The rotating magnetic field produced in the stator will create flux in the rotor, hence causing the rotor to rotate. Due to the lag between the flux current in the rotor and the flux current in the stator, the rotor will never reach its rotating magnetic field speed (i.e. the synchronous speed).
Induction motors are classified into two types based on the input supply: single phase and three phase. Single phase induction motors are not self-starting, whereas three phase induction motors are self-starting.
Working Principle of Induction Motor
We need to give double excitation to make a DC motor to rotate. In the DC motor, we give one supply to the stator and another to the rotor through brush arrangement. But in induction motor, we give only one supply, so it is interesting to know how an induction motor works.

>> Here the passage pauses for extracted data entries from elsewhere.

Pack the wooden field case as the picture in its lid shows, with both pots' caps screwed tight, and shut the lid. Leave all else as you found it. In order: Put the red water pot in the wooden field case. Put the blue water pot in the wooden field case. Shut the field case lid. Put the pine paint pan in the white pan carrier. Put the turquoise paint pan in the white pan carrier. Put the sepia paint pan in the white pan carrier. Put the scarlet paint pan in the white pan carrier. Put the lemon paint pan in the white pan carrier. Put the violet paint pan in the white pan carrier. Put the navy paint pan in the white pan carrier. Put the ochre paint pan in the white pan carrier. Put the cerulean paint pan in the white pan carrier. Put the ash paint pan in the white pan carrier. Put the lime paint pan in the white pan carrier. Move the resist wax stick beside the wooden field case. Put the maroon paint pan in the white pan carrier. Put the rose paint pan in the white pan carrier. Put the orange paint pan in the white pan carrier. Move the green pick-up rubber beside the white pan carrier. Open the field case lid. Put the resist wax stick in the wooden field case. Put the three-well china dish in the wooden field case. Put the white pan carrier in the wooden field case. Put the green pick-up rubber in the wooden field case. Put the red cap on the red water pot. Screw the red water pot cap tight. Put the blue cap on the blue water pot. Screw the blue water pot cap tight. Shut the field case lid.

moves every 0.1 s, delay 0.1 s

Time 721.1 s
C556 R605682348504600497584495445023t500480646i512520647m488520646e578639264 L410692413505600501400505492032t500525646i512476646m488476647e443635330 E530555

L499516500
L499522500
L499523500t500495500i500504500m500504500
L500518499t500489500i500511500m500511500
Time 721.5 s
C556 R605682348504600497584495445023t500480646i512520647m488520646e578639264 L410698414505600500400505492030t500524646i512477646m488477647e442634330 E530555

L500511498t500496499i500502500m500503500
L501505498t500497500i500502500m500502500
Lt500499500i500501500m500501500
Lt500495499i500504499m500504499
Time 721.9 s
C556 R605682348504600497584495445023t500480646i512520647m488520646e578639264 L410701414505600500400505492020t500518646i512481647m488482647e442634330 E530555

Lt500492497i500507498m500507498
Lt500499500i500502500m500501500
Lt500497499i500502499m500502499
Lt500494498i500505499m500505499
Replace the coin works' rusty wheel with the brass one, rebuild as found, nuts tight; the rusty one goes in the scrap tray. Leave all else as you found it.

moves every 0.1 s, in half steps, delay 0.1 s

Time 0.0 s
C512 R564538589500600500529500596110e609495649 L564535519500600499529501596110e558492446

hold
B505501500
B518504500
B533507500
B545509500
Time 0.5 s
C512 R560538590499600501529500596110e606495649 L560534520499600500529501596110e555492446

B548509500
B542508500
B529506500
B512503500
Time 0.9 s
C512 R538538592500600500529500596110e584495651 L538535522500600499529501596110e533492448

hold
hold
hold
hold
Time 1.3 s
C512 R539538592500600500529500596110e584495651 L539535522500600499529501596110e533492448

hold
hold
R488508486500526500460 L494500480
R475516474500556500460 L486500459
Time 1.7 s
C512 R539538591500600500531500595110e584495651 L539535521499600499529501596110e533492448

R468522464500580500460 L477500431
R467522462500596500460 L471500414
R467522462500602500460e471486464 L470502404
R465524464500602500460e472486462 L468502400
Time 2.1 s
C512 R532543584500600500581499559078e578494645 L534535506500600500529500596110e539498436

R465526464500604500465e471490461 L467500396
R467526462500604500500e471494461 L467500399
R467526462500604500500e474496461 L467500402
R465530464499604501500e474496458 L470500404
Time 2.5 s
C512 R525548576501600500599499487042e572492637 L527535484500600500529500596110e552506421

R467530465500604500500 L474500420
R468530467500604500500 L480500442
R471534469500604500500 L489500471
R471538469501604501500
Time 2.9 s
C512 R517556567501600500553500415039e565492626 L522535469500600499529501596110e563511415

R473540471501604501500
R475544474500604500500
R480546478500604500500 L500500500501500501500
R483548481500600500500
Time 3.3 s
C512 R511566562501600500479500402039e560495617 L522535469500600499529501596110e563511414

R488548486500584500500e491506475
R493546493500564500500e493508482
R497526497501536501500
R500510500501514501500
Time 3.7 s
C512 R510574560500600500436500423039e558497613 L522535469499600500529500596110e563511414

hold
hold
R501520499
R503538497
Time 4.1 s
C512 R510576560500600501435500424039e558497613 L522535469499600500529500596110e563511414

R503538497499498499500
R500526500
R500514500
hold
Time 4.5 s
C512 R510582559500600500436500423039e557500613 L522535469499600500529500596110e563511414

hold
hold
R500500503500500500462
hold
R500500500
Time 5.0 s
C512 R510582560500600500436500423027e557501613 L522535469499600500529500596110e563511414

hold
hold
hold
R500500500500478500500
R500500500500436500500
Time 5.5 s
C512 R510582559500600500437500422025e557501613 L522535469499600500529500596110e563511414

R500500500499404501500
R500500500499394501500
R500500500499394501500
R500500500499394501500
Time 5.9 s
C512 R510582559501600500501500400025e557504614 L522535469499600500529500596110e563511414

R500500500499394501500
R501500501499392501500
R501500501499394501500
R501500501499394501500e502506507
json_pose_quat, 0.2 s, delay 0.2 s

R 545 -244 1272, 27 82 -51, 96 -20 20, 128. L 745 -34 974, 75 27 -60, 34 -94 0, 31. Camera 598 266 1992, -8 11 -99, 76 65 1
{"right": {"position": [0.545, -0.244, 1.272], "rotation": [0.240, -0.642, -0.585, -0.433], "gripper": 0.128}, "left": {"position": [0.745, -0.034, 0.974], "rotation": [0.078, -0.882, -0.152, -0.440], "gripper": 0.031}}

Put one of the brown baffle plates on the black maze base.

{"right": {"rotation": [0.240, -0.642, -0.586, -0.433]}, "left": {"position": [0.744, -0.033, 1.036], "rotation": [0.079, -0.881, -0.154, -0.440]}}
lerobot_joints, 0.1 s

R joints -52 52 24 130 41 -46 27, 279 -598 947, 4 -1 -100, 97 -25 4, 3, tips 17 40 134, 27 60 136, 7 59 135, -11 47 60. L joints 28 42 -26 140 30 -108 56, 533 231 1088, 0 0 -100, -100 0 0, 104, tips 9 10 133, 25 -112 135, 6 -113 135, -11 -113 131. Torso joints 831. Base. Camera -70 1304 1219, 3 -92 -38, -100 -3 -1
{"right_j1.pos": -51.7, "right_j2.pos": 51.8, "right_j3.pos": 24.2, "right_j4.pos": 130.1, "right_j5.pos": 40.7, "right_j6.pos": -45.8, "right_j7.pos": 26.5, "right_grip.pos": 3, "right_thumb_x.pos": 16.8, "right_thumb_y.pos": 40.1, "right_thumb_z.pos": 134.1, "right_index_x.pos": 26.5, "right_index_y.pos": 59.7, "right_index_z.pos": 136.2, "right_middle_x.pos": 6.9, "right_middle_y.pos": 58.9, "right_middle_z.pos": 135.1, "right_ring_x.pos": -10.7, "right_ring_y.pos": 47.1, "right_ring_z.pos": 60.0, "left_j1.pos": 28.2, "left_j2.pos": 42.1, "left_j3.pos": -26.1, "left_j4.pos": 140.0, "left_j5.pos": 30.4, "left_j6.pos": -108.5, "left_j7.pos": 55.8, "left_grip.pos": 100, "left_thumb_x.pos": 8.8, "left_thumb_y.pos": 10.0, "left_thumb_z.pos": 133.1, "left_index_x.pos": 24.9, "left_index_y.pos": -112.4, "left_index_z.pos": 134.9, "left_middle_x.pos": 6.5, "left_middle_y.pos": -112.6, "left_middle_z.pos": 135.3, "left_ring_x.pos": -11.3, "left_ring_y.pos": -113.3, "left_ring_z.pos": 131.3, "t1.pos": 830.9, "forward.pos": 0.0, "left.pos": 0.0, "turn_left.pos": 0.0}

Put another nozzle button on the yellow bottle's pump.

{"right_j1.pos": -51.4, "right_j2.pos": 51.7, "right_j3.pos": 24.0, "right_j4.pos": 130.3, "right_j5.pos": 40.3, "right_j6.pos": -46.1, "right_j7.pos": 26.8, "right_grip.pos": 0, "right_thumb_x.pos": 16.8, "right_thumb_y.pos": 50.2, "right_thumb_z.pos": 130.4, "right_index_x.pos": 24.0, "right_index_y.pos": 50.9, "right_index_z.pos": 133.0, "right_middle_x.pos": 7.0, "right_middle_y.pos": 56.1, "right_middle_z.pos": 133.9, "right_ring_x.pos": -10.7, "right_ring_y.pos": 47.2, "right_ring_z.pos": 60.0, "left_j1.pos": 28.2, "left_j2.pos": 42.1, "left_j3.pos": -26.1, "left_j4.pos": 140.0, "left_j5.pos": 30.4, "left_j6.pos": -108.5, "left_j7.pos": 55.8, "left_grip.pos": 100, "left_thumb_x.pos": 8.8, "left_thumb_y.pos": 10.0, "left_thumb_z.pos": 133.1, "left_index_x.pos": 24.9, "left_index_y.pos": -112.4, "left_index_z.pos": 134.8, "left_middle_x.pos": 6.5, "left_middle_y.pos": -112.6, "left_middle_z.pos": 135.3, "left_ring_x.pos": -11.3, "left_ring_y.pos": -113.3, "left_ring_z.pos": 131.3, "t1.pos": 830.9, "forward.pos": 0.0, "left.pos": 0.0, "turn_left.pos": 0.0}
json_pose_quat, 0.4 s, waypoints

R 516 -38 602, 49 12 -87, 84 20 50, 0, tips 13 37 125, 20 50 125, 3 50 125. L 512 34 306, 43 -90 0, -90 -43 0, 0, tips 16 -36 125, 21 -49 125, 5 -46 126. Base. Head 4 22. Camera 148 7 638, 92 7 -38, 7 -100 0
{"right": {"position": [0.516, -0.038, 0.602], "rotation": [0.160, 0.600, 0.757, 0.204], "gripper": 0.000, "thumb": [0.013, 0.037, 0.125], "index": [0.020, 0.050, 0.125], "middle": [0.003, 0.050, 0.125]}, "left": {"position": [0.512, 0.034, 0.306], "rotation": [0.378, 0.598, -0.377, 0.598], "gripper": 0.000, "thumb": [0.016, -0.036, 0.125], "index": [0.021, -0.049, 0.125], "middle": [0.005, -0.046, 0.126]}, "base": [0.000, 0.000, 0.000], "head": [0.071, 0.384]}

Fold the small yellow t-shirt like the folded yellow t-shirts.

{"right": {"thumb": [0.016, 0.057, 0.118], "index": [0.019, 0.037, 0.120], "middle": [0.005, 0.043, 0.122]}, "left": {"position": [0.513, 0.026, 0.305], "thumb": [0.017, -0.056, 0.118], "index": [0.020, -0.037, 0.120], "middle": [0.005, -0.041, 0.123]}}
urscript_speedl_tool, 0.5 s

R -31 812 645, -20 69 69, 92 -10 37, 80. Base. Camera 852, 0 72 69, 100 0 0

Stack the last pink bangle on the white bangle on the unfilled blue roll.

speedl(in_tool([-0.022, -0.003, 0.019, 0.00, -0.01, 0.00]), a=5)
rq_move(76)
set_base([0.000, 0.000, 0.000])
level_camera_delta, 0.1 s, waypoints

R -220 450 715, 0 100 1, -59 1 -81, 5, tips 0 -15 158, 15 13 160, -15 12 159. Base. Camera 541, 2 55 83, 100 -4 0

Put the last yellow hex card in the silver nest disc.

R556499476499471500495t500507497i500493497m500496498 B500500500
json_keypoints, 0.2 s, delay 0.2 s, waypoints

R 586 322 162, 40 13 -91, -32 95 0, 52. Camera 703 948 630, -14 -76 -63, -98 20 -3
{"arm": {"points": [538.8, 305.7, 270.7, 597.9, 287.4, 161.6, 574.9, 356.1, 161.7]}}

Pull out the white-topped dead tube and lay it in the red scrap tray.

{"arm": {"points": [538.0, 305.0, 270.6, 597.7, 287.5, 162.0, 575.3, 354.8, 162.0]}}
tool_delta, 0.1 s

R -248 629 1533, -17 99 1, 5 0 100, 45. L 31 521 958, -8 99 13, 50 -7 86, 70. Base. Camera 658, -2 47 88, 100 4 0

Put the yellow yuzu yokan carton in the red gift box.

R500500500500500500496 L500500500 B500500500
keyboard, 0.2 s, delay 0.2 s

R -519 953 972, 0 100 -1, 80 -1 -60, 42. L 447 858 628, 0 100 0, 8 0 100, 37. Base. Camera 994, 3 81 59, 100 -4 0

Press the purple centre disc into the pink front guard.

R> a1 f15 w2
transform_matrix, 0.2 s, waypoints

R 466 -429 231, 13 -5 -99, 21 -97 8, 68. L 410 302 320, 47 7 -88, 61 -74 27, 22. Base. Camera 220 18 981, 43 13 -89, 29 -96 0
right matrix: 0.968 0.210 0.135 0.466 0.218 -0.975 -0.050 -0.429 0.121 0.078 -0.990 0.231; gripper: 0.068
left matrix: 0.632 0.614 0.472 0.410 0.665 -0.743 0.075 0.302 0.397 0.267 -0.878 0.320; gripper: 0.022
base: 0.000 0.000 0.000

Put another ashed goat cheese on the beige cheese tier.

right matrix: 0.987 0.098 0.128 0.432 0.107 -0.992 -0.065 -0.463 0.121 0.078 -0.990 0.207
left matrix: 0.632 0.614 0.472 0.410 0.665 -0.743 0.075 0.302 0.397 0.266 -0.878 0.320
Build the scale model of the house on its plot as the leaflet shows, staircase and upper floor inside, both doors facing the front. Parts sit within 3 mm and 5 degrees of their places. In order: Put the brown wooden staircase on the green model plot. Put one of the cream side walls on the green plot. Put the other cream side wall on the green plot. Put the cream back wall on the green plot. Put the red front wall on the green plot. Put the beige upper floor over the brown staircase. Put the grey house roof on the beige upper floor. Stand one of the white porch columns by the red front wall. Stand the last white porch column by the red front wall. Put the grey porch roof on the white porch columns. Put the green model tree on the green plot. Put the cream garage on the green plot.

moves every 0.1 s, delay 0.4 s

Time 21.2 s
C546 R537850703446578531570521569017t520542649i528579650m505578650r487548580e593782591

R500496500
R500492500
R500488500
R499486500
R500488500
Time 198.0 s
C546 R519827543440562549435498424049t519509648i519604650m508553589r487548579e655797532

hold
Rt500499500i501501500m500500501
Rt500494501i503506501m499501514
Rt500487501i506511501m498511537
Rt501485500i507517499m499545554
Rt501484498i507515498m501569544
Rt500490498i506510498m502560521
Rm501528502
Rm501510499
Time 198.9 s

It is simple, from the name itself we can understand that here, the induction process is involved. When we give the supply to the stator winding, a magnetic flux gets produced in the stator due to the flow of current in the coil. The rotor winding is so arranged that each coil becomes short-circuited.
The flux from the stator cuts the short-circuited coil in the rotor. As the rotor coils are short-circuited, according to Faraday’s law of electromagnetic induction, the current will start flowing through the coil of the rotor. When the current through the rotor coils flows, another flux gets generated in the rotor.
Now there are two fluxes, one is stator flux, and another is rotor flux. The rotor flux will be lagging with respect to the stator flux. Because of that, the rotor will feel a torque which will make the rotor to rotate in the direction of the rotating magnetic field. This is the working principle of both single and three-phase induction motors.
Types of Induction Motors
The types of induction motors can be classified depending on whether they are a single phase or three phase induction motor.
Single Phase Induction Motor
The types of single phase induction motors include:
- Split Phase Induction Motor
- Capacitor Start Induction Motor
- Capacitor Start and Capacitor Run Induction Motor
- Shaded Pole Induction Motor
Three Phase Induction Motor
The types of three phase induction motors include:
- Squirrel Cage Induction Motor
- Slip Ring Induction Motor
We have already mentioned above that the single-phase induction motor is not a self-starting motor, and that the three-phase induction motor is self-starting. So what is a self-starting motor?
When the motor starts running automatically without any external force applied to the machine, then the motor is referred to as ‘self-starting’. For example, we see that when we put on the switch the fan starts to rotate automatically, so it is a self-starting machine.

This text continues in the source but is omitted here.